I'm taking a short break from baby pictures to engage in my only real blog tradition: the end-of-year, best-of lists. (OK, I know you're thinking, What do I care about your stupid lists? We want more baby pictures! And I totally understand and apologize. I promise the baby pics will return soon, and to tide you over, Laura Jean will post some extra cute ones over at her blog.)
Anyway, first up are the best books I've read over the past year (movies and music to follow in separate posts).
7. Harry Potter and the Deathly Hallows, by J.K. Rowling -- I thought Deathly Hallows was a very satisfying end to an excellent series. But will we care about the movies now that we know how it ends?
6. Storm World, by Chris Mooney -- The best of several popular science books I read this year. The topic is the contentious and very current question of whether global warming is making hurricanes more intense (and/or more frequent). To his eternal credit, Mooney digs deep into the scientific details of hurricane science and offers a cautious and nuanced verdict of "yes, probably, but also consider this ..." The book also has a clear-eyed understanding of how science actually works, especially how new ideas confront entrenched schools of thought and the way progress is made despite the messy requirement that it be done by human beings.

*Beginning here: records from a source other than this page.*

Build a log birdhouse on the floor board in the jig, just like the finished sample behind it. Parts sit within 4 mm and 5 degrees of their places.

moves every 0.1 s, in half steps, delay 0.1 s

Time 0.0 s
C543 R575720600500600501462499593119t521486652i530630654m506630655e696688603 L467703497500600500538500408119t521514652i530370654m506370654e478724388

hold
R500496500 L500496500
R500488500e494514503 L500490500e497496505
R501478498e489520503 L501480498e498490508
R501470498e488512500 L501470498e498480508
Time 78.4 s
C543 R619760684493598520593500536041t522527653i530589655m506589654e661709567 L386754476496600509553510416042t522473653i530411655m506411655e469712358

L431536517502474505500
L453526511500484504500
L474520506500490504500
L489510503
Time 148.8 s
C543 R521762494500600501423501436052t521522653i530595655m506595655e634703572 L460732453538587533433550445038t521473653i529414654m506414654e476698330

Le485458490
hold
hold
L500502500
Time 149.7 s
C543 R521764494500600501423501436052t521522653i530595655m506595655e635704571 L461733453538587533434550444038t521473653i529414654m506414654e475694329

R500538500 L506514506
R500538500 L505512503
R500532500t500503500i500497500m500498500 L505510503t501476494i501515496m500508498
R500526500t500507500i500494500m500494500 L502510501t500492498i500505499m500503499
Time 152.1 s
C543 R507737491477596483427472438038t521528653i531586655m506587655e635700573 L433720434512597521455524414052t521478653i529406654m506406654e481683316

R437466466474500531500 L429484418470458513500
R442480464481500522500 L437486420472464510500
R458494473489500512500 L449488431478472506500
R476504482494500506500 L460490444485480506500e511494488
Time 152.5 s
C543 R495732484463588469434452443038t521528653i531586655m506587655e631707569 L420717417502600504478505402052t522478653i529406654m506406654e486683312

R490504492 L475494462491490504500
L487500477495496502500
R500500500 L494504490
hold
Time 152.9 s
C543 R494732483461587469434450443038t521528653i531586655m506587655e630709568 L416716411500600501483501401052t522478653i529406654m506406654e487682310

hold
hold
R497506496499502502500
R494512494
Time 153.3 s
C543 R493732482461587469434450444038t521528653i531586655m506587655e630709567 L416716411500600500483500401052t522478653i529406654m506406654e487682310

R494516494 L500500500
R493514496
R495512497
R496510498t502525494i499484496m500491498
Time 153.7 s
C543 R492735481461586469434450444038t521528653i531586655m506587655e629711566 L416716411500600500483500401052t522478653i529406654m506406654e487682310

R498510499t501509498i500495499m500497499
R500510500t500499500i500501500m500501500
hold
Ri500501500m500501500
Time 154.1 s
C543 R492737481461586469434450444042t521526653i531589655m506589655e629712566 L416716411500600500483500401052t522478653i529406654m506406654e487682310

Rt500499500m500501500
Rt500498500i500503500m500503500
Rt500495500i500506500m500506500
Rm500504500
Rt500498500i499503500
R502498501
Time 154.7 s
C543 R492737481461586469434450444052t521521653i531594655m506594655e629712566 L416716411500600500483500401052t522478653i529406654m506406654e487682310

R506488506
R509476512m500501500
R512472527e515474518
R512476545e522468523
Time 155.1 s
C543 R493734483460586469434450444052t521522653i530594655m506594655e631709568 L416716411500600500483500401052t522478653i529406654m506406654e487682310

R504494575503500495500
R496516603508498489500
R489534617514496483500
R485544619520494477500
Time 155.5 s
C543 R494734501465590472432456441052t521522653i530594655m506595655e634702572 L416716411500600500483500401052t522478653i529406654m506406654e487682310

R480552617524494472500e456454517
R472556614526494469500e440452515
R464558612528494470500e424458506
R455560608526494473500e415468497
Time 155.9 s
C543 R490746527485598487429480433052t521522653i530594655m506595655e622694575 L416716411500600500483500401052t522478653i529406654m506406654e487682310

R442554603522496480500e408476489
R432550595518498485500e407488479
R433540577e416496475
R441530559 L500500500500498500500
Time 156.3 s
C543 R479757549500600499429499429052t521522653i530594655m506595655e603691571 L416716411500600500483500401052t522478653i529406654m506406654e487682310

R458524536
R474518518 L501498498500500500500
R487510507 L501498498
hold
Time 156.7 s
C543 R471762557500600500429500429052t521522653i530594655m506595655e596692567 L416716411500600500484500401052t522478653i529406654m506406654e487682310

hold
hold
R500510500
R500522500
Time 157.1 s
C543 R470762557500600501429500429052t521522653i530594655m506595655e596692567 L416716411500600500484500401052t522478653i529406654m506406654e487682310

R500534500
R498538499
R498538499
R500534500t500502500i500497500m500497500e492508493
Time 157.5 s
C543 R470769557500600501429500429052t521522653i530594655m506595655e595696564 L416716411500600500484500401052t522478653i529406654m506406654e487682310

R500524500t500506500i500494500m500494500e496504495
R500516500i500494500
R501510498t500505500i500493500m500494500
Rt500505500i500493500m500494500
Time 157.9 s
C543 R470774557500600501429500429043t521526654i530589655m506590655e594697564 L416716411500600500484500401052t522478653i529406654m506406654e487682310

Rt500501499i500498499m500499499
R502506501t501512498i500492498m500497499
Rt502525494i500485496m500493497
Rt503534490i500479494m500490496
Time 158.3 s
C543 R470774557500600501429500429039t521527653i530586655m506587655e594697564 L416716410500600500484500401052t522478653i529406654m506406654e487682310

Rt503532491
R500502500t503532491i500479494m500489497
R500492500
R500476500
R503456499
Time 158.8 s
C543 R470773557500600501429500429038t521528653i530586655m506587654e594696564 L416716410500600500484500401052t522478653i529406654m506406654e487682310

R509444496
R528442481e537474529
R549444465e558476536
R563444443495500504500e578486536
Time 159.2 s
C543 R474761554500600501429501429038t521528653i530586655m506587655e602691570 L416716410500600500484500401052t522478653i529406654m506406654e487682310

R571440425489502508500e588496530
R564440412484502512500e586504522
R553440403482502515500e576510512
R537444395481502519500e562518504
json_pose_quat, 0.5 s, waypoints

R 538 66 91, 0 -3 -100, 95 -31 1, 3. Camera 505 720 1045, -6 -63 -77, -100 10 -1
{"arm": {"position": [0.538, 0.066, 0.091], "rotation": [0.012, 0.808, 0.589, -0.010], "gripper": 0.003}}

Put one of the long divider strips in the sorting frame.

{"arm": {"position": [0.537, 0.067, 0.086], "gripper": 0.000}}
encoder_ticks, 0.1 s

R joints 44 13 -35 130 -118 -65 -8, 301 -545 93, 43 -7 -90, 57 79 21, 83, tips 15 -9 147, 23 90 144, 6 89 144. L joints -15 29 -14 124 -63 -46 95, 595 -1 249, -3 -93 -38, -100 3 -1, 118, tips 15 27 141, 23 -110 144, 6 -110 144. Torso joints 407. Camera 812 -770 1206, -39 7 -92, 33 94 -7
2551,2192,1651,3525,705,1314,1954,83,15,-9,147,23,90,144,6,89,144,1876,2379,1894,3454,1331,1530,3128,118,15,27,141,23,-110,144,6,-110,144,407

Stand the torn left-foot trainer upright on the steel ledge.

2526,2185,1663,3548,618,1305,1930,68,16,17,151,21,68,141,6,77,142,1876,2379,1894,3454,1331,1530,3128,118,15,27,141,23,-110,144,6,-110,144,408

5. Old Man's War, by John Scalzi -- This guy was the movie reviewer for the Fresno Bee when I was in high school, and I always figured he was destined for bigger and better things. I was right: these days he's an award-winning sci-fi novelist (with a blog!). His first novel is military sci-fi a la Ender's Game or Starship Troopers -- advanced weaponry, bug-eyed predatory aliens, the survival of the human race and all that. Plus, it's ridiculously entertaining.
4. What's the Matter With Kansas, by Thomas Frank -- Fascinating book about how the Republican party has used culture war ideas to wrest big swaths of the heartland away from the Democrats. The book is a little dated (see, for example, the 2006 elections and the recent reconfiguring of the evangelical movement) but still full of fascinating insights.
3. (tie) Perdido Street Station, by China Mieville; Neverwhere, by Neil Gaiman -- I'm planning a longer post about these two books, but for now, I'll just say that fantasy is moving rapidly beyond dwarves 'n' swords (the late, great Robert Jordan notwithstanding), and these are two terrific places to start.
2. Midnight's Children, by Salman Rushdie -- Review here.
1. The Known World, by Edward Jones -- A nearly perfect novel about Black slaveowners in antebellum Virginia. After finishing, I read an interview where the author confessed that he actually didn't do very much historical research for the book. Weirdly, I felt almost betrayed by that fact; how could these characters not be "real"? Anyway, Black slaveowners are the controversial hook for the story but aren't the limit of Jones's imagination. The Known World somehow revisits a time and place we think we already know (this ain't Gone With The Wind) and finds a wealth of new stories just waiting to be told.
Honorable Mention: The Long Loneliness, by Dorothy Day; Zodiac, by Neal Stephenson; What's My Name, Fool?, by Dave Zirin; Coraline, by Neil Gaiman; Toxic Sludge is Good For You, by John Stauber & Sheldon Rampton
Website Shoutout: GoodReads.com. It's fun, it lets you organize and review the books you've been reading and you can be my friend.